ZFS assertion failed in dsl_scan.c:1697 on snapshot destruction
I just switched one of my OI machines to DEBUG bits to do some kernel work there. A few minutes after booting time slider destroyed an old snapshot, which triggered this assertion failure.
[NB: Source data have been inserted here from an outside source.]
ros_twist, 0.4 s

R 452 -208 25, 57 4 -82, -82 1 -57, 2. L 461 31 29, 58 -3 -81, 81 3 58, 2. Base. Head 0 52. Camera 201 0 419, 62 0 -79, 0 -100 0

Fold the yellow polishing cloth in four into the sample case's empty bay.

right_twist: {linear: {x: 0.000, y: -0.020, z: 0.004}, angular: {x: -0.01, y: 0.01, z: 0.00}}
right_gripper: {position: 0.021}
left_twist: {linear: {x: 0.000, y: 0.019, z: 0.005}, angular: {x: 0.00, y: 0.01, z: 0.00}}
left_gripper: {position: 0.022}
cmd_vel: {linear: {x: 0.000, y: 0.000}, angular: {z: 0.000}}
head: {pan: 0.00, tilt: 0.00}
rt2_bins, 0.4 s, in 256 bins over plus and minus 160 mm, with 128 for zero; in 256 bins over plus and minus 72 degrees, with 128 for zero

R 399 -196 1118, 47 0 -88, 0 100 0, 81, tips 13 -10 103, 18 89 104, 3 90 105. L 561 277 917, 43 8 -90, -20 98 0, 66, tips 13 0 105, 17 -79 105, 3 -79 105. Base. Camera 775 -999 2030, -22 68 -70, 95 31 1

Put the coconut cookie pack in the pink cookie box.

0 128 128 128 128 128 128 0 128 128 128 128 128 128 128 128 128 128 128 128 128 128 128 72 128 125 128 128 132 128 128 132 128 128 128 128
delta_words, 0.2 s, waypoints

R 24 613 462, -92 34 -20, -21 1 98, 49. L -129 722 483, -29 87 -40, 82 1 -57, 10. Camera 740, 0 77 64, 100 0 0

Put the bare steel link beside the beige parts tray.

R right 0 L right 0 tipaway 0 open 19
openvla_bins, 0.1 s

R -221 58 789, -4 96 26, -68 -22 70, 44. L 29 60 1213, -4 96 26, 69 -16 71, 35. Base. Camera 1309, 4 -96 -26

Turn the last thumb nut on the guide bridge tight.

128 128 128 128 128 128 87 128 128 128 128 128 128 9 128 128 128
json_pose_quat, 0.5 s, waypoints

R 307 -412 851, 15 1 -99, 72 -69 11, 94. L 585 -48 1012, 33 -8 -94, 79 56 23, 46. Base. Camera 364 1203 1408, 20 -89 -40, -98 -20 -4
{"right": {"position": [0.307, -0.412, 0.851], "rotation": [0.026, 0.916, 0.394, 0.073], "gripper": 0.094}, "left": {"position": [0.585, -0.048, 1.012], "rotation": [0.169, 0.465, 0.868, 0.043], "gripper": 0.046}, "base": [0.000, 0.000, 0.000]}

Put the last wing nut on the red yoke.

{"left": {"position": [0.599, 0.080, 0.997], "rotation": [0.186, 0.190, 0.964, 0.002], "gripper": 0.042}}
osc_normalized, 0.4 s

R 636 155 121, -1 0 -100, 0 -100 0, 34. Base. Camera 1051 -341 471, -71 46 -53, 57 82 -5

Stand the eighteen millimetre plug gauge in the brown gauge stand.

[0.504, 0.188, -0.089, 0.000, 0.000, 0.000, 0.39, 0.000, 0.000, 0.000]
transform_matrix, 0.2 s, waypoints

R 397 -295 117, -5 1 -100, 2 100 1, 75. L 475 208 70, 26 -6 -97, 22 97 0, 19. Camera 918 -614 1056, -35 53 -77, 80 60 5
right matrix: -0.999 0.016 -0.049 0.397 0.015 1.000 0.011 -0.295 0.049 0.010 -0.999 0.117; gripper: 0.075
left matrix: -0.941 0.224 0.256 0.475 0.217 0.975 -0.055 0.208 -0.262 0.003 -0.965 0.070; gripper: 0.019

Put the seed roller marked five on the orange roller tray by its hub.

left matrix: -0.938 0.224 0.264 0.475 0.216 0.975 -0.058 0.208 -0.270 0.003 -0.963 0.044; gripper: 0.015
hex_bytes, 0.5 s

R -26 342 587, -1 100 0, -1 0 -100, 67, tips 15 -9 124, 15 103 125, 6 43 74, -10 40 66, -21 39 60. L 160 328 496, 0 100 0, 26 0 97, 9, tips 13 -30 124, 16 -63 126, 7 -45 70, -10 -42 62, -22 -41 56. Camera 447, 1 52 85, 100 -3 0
While I was typing this it happened again, so it's easily reproducable.
panic[cpu1]/thread=ffffd000402d2c40: assertion failed: dsl_dir_phys(dp->dp_free_dir)->dd_used_bytes == 0 (0x14000 == 0x0), file: ../../common/fs/zfs/dsl_scan.c, line: 1697 > $C ffffd000402d2970 vpanic() ffffd000402d29c0 0xfffffffffbe0c59d() ffffd000402d2a20 dsl_process_async_destroys+0x4da(ffffd00d5fa4a600, ffffd00df0047a00) ffffd000402d2a80 dsl_scan_sync+0x116(ffffd00d5fa4a600, ffffd00df0047a00) ffffd000402d2b50 spa_sync+0x533(ffffd00d5ac7e000, 236c191) ffffd000402d2c20 txg_sync_thread+0x297(ffffd00d5fa4a600) ffffd000402d2c30 thread_start+8() > ::ps ! grep zfs R 103615 101329 101329 101329 0 0x5a006000 ffffd00ebc451040 zfs > ffffd00ebc451040::ps -f S PID PPID PGID SID UID FLAGS ADDR NAME R 103615 101329 101329 101329 0 0x5a006000 ffffd00ebc451040 /usr/sbin/zfs destroy -d export/home/woodstoc@zfs-auto-snap_frequent-2019-02-24
Updated by Toomas Soome 11 months ago
Igor Kozhukhov wrote:
i see the same issue on dilos on DEBUG build with destroy older BE.
i can't reproduce this issue by ZFS tests(about 1200)
i thought it was related to my updates from ZoL, but right now, i think it can be related to feature 'large dnode' after integration
I did just try out the snapshot destroy via beadm destroy:
root@uefi-oi:/home/tsoome# beadm list
BE Active Mountpoint Space Policy Created
oi-20 - - 15,0M static 2018-10-06 10:36
oi-21 - - 14,2M static 2018-11-10 13:12
oi-22 - - 14,4M static 2018-11-18 16:48
oi-23 - - 14,7M static 2018-12-02 11:10
oi-24 - - 14,9M static 2018-12-13 09:01
oi-25 - - 13,8M static 2019-01-08 12:41
oi-26 - - 14,5M static 2019-01-09 17:51
oi-27 - - 14,2M static 2019-01-20 12:25
oi-28 - - 14,1M static 2019-02-17 19:04
oi-29 NR / 7,70G static 2019-02-24 18:44
And I did beadm destroy them all without a panic. That VM was updated to DEBUG mode build before this test.. Which of course only hints there must be more context.
Updated by Hans Rosenfeld 11 months ago
Igor reported an interesting panic that looks close:
panic[cpu3]/thread=fffffe000fd2ec20: assertion failed: dsl_dir_phys(dp->dp_free_dir)->dd_used_bytes == 0 (0xffffffffff9b1000 == 0x0), file: ../../common/fs/zfs/dsl_scan.c, line: 3219 fffffe000fd2e990 genunix:process_type+193699 () fffffe000fd2e9f0 zfs:dsl_process_async_destroys+49a () fffffe000fd2ea70 zfs:dsl_scan_sync+1cb () fffffe000fd2eb50 zfs:spa_sync+603 () fffffe000fd2ec00 zfs:txg_sync_thread+2a7 () fffffe000fd2ec10 unix:thread_start+8 ()
The value vor dd_used_bytes looks particularly interesting. I should add that Igor runs with a load of patches backported from everywhere that only he knows, so it's hard to say whether this is truly relevant to this bug.